‘Com vírus estável, vivemos em permanente estado de medo’
barcelona Dia #72 – Domingo, 24 de maio. Cena: mensagem do corazón no vídeo de ginástica de hoje: “A diligência é a mãe da boa fortuna”.
Passeando na orla de Barcelona, vendo a galera malhando, de bike, patim e tal, é fácil imaginar que a gente tá em alguma BarradaTijuca em loop ou Califórnia paradise hollywoodiana, um idílio meio de filme, meio de desejo.
Mas é só afinar a atenção um mícron pra detectar também ambulâncias e certa falta de senso coletivo, principalmente dos jovens, que vão se reunindo em bandos cada vez maiores, a despeito da normativa que proíbe agrupamentos entre quem não convive.
A partir desta segunda (25), encontros de até dez pessoas finalmente passam a ser permitidos depois de quase dois meses e meio, mas o povo por aqui já está há dias pulando as regras e desencanando do confinamento.
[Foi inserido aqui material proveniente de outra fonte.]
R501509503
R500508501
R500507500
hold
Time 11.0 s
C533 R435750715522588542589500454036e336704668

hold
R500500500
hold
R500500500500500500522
O ser humano obedece ou é solidário?
Outro dia eu tava na varanda e o passarinho começou a gritar “piu piiuuuu PIII-IIIIIIIIUUU !!!! ” Tanto que levantei e meti a cara na gaiolinha, analítica. Provei sair do campo de visão da casinha dele, que a gente deixa no umbral da varanda: imediatamente silenciou. “Será que é comigo?! Que o bicho tá me avisando de alguma coisa?”. Me acalmei: tanto tempo confinada tá me deixando meio louca. Ou o passarinho, tadinho, que de confinamento entende.
Não sei se acontece com vocês. Tenho mais amigos endoidecendo do que mantendo a jovialidade yes-we-can, vamo-aproveitar-essa-oportunidade-única do princípio. Aí, aqui e acolá. A Espanha transita um momento adiante do Brasil (ou à parte, considerando o surrealismo político). A epidemia parece estar se estabilizando, embora se fale em possíveis novos surtos.
Com isso, passamos a viver num permanente estado de medo —de que o vírus volte... e do futuro, com crise braba, revoltas, rupturas políticas e muita incerteza pela frente. Lembro que no início do confinamento a pauta dominante era um mix de responsabilidade social/receitas/que loucura/vamo nessa.
Aí e aqui. Agora, os papos sobre angústia, depressão, insônia, pânico têm aumentado.
Um amigo em Barcelona comenta que não dorme há dois meses. Profissional liberal. Consultor. O trabalho desapareceu. Tá tentando se reinventar. Refazer o networking. Tem uma filha pra criar —e um motor home pra vender. Seu xodó, mas não pensa duas vezes. “Só me pergunto: quem vai comprar?”.
Um amigo americano, confinado em Nova Orleans, me conta, preocupado, que os negócios voltaram a abrir nesta semana. “Tem muita gente na rua”, diz. Com medo, só sai pra fazer o básico.
E, sobre emprego, lamenta: “Trabalho de caixa de supermercado tem filas homéricas de candidatos”. Enquanto na Espanha vamos contando os dias para voltar a sair de casa, as mortes por Covid-19 vão se multiplicando na minha difusa rede de contatos no Brasil.
Conversas com amigos no Brasil vão emudecendo. Não por falta de amor ou presença; por falta de palavras.
Choque, pânico e surrealismo já não dão conta; o próximo passo é o espaço sideral. A explosão total. Supernova.
No sábado (23) saí pra correr e topei com um amigo. Caminhamos juntos por um breve momento, com certo temor —em teoria, não podemos. Mas olho em volta no parque perto de casa, um abafado sábado à noite, e tá todo mundo unido. O céu limpo, o gramado repleto, mojitos, risos, piqueniques, um grupo acolá cheio de sacolas, uns moleques fumando um, cachorros, basquete na quadra.
E pensei: é o pássaro entrando na minha cabeça? Ou a solidariedade só sobrevive no medo?